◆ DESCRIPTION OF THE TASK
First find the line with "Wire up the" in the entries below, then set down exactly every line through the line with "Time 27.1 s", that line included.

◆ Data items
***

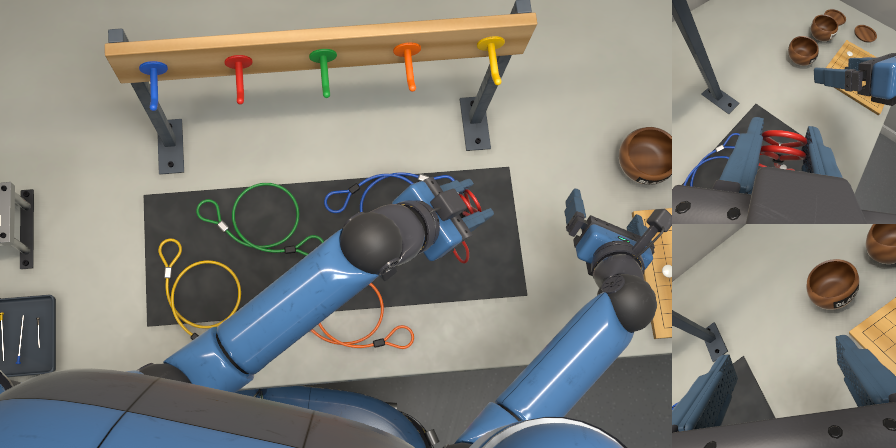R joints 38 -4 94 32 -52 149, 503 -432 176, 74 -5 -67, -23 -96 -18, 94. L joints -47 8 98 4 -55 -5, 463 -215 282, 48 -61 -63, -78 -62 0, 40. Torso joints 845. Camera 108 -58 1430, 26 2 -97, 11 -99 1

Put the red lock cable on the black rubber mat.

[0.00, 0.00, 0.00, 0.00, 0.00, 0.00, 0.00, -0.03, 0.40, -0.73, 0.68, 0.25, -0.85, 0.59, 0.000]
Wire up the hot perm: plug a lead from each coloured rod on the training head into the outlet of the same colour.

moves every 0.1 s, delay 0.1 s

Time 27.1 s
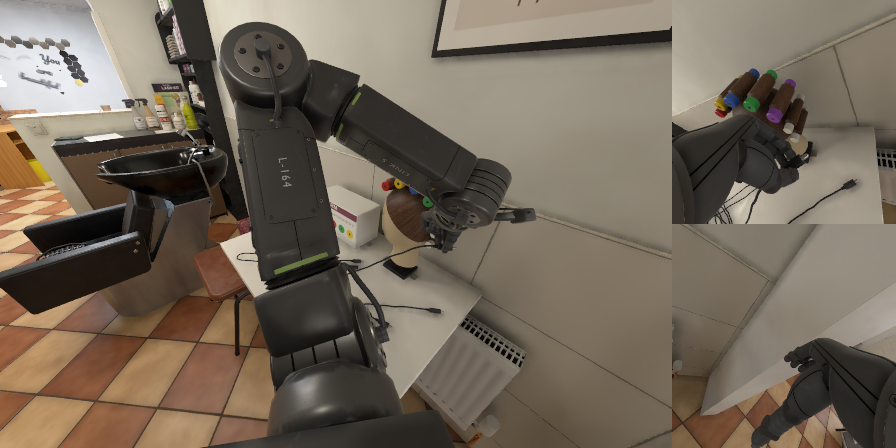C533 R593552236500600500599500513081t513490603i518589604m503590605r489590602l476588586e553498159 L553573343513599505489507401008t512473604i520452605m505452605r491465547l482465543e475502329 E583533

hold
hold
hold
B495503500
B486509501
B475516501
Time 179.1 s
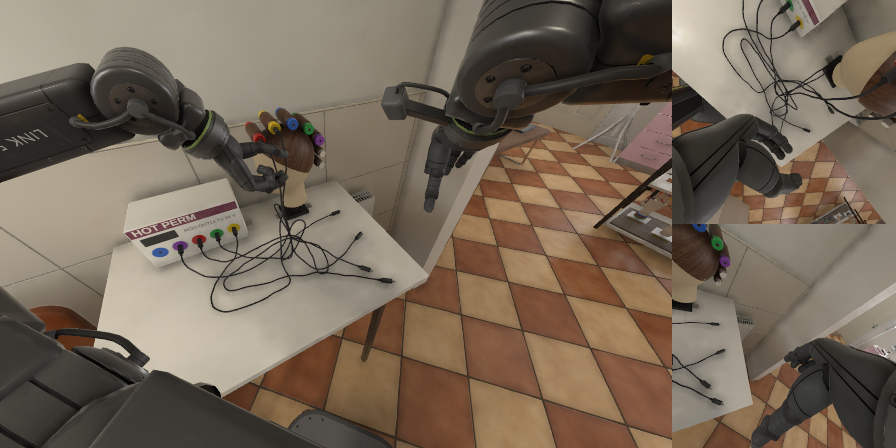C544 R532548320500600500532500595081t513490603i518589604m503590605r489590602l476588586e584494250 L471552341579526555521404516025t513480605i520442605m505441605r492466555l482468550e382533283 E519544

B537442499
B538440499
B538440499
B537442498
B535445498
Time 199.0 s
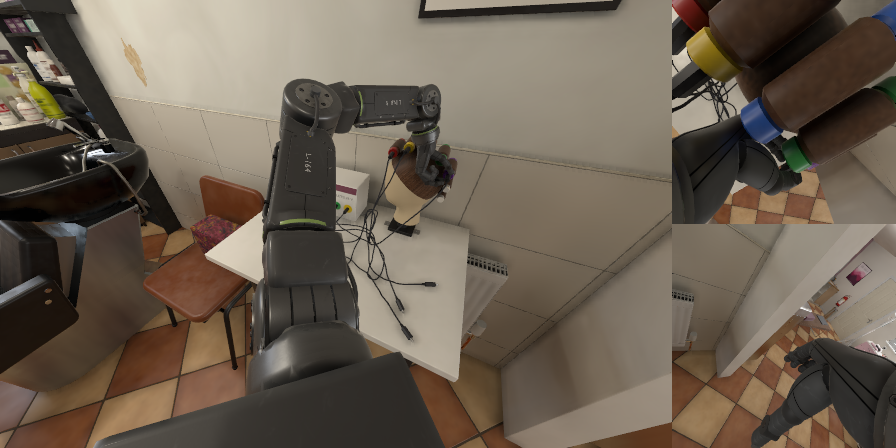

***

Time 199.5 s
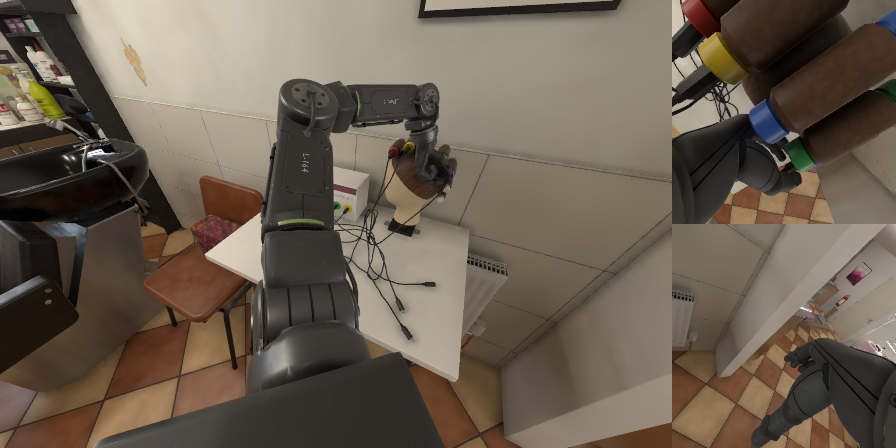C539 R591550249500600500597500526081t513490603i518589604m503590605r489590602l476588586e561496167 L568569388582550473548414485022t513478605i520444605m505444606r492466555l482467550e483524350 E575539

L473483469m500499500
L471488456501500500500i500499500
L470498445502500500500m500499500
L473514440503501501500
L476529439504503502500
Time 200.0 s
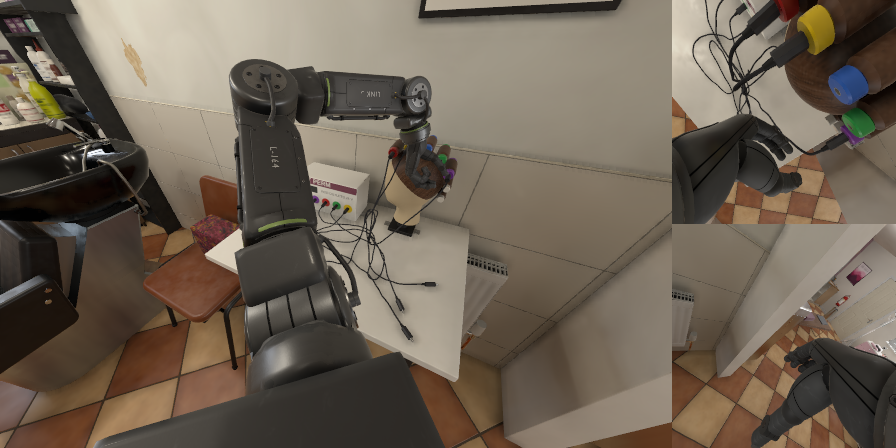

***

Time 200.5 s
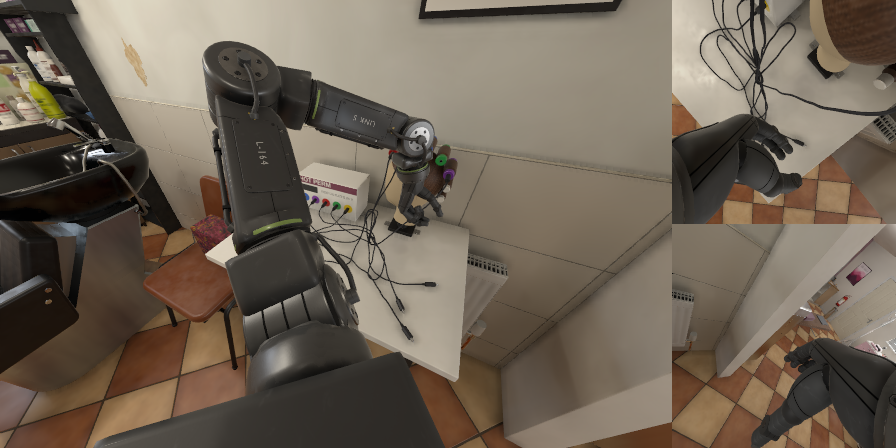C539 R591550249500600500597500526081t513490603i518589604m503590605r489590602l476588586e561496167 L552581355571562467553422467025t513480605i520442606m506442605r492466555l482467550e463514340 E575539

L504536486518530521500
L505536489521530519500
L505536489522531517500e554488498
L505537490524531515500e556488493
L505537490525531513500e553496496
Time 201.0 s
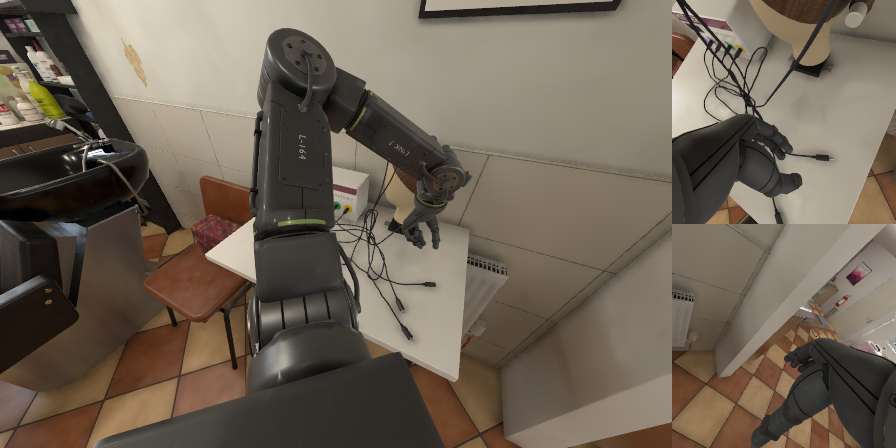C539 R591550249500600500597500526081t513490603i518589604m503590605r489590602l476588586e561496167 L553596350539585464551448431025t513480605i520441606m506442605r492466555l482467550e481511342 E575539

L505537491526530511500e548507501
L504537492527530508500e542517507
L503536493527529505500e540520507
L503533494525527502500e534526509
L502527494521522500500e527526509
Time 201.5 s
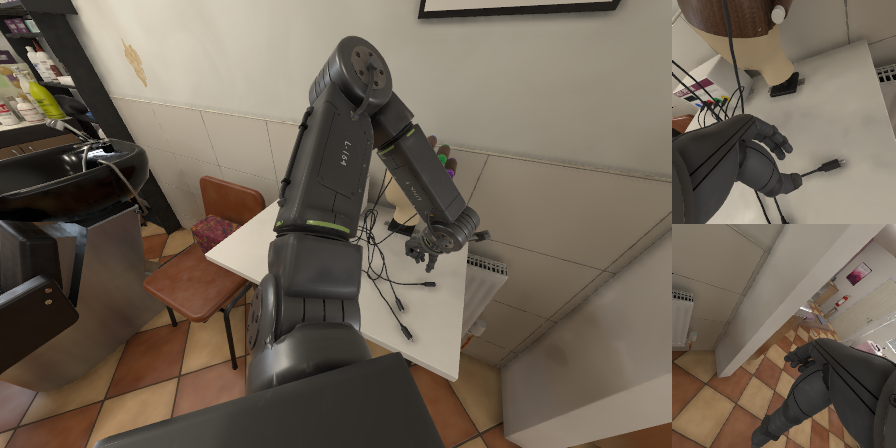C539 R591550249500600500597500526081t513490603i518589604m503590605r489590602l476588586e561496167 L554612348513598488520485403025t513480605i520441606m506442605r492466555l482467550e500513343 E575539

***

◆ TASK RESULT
Wire up the hot perm: plug a lead from each coloured rod on the training head into the outlet of the same colour.

moves every 0.1 s, delay 0.1 s

Time 27.1 s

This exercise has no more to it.